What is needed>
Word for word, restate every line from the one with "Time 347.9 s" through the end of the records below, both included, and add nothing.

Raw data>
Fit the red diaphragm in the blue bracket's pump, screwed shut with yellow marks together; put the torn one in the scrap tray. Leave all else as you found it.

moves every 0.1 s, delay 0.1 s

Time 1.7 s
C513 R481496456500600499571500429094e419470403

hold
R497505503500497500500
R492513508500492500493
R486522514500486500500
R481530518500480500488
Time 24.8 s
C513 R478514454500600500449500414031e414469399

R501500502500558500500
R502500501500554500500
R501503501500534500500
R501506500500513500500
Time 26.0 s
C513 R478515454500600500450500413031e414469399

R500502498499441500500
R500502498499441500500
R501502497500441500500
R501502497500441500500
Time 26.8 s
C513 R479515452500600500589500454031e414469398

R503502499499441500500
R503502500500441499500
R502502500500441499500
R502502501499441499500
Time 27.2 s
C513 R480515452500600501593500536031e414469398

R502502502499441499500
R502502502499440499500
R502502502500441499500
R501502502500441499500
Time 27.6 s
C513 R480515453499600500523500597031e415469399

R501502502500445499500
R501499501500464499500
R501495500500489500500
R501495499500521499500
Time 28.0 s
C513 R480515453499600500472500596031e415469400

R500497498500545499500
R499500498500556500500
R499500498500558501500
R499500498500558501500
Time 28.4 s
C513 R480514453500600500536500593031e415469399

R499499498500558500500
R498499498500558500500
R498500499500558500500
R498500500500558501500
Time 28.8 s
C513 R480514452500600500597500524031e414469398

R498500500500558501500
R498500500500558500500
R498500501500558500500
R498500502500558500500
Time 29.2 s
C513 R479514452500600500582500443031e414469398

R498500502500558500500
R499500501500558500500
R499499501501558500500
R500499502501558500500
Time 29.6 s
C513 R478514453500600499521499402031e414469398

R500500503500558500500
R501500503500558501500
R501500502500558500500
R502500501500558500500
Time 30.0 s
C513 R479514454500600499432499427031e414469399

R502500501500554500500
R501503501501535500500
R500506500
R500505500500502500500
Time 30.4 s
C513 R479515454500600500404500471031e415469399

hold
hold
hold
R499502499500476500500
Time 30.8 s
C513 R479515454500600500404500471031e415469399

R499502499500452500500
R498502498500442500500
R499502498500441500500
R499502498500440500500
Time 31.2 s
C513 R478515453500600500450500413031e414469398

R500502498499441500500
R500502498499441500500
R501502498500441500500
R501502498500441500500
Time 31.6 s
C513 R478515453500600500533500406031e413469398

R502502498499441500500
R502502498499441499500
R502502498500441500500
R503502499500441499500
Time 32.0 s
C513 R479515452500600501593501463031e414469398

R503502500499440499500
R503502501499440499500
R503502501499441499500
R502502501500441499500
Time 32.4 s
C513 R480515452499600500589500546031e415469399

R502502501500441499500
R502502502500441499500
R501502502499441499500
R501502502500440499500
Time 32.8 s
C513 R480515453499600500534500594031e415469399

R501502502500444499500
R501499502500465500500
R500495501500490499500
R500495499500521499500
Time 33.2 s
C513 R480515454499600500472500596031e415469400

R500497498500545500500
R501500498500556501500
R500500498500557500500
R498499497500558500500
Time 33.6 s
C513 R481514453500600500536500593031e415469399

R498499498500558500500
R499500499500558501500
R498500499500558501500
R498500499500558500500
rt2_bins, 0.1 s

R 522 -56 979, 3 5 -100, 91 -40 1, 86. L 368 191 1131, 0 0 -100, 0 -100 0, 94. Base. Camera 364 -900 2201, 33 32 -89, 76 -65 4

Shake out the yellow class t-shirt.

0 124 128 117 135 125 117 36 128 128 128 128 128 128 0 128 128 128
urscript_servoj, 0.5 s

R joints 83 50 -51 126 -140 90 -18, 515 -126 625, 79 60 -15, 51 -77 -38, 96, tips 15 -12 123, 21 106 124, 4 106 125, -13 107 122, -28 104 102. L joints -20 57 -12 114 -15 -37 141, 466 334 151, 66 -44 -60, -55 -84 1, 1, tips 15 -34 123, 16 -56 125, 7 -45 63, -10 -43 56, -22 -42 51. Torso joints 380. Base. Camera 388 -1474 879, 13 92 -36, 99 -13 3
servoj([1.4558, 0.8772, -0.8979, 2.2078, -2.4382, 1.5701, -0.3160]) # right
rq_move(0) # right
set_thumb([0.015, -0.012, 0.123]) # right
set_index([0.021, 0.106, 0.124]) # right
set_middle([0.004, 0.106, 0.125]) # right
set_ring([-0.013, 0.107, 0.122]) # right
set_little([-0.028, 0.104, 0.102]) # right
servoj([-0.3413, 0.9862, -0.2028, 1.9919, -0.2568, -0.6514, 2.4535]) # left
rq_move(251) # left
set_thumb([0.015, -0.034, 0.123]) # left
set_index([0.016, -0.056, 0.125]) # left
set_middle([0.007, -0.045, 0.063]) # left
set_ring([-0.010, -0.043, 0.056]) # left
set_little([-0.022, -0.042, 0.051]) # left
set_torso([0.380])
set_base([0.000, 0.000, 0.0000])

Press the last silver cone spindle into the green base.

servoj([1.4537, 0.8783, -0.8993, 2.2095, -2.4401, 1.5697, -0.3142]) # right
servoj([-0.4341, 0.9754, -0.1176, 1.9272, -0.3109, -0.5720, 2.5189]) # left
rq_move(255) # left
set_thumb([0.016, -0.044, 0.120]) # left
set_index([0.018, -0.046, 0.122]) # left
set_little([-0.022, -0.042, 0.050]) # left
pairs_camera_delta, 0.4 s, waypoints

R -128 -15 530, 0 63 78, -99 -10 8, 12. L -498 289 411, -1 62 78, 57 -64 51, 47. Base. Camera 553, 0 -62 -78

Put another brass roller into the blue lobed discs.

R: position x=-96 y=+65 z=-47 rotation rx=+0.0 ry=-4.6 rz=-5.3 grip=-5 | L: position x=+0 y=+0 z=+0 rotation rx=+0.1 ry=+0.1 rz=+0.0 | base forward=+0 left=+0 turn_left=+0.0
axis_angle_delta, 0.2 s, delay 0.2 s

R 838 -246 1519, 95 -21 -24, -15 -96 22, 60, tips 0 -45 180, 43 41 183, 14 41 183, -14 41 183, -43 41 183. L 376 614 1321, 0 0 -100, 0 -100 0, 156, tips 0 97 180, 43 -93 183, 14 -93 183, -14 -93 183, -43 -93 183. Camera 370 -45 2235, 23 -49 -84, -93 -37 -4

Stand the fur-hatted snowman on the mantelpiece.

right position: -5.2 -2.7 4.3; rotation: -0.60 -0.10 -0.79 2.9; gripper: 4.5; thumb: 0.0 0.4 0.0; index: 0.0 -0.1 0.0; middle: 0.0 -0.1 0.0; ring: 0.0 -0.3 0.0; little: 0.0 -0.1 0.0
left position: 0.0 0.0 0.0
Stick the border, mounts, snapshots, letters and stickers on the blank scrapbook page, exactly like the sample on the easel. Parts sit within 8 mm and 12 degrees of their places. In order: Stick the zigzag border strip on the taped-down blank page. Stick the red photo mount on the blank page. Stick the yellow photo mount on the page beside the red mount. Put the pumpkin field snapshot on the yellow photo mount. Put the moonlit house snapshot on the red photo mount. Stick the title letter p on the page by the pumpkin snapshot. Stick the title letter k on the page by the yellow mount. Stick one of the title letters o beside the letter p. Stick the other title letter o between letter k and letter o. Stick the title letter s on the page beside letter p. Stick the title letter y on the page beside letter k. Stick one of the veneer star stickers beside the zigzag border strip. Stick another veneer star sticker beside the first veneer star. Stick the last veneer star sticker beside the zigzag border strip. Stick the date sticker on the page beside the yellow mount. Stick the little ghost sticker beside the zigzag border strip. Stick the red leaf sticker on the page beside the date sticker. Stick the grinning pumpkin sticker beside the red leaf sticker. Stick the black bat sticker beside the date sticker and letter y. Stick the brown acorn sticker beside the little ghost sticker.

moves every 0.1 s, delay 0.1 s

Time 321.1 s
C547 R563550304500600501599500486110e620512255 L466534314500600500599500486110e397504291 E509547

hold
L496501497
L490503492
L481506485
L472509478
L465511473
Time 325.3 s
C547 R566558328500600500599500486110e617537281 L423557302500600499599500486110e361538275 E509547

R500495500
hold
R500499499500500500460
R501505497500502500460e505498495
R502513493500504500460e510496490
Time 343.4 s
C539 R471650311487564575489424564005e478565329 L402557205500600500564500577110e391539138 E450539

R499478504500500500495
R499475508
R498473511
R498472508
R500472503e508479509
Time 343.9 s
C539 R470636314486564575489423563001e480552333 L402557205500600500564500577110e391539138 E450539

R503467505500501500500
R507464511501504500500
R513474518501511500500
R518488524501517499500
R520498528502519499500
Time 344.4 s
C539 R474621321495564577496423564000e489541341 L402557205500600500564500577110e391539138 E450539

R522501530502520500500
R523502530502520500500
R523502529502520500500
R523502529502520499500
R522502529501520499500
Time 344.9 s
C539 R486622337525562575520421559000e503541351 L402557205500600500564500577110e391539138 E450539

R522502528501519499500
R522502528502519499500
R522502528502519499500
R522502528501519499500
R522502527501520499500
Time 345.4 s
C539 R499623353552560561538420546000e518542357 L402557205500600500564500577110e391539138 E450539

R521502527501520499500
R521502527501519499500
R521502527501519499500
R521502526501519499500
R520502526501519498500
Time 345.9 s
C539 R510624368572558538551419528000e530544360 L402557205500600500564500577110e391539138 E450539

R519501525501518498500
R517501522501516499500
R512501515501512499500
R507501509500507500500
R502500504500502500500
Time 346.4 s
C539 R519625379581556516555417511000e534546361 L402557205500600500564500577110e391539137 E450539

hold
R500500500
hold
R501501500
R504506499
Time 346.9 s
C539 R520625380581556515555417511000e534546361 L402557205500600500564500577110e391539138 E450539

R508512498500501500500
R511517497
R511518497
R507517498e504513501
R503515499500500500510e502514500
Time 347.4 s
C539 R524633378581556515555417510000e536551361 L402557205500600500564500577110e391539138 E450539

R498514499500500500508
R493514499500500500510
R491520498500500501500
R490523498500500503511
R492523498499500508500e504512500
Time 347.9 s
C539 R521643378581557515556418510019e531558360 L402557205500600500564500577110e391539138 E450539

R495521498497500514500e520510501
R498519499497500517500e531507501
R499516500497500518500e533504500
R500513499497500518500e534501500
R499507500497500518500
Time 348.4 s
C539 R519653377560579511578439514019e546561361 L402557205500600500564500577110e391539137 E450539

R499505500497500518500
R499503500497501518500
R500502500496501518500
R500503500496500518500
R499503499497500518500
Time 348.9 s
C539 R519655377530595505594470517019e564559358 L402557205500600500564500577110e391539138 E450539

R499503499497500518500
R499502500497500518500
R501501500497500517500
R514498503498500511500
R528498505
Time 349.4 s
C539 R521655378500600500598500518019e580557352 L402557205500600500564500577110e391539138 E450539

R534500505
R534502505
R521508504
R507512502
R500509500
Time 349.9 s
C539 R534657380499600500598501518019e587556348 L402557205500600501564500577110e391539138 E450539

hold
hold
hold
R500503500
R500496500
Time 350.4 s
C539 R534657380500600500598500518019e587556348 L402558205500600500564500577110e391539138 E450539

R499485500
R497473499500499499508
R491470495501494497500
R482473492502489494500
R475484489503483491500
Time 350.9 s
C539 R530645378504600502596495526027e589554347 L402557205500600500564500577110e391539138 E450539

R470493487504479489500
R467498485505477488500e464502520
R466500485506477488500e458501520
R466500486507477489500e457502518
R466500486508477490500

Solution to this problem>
Time 347.9 s
C539 R521643378581557515556418510019e531558360 L402557205500600500564500577110e391539138 E450539

R495521498497500514500e520510501
R498519499497500517500e531507501
R499516500497500518500e533504500
R500513499497500518500e534501500
R499507500497500518500
Time 348.4 s
C539 R519653377560579511578439514019e546561361 L402557205500600500564500577110e391539137 E450539

R499505500497500518500
R499503500497501518500
R500502500496501518500
R500503500496500518500
R499503499497500518500
Time 348.9 s
C539 R519655377530595505594470517019e564559358 L402557205500600500564500577110e391539138 E450539

R499503499497500518500
R499502500497500518500
R501501500497500517500
R514498503498500511500
R528498505
Time 349.4 s
C539 R521655378500600500598500518019e580557352 L402557205500600500564500577110e391539138 E450539

R534500505
R534502505
R521508504
R507512502
R500509500
Time 349.9 s
C539 R534657380499600500598501518019e587556348 L402557205500600501564500577110e391539138 E450539

hold
hold
hold
R500503500
R500496500
Time 350.4 s
C539 R534657380500600500598500518019e587556348 L402558205500600500564500577110e391539138 E450539

R499485500
R497473499500499499508
R491470495501494497500
R482473492502489494500
R475484489503483491500
Time 350.9 s
C539 R530645378504600502596495526027e589554347 L402557205500600500564500577110e391539138 E450539

R470493487504479489500
R467498485505477488500e464502520
R466500485506477488500e458501520
R466500486507477489500e457502518
R466500486508477490500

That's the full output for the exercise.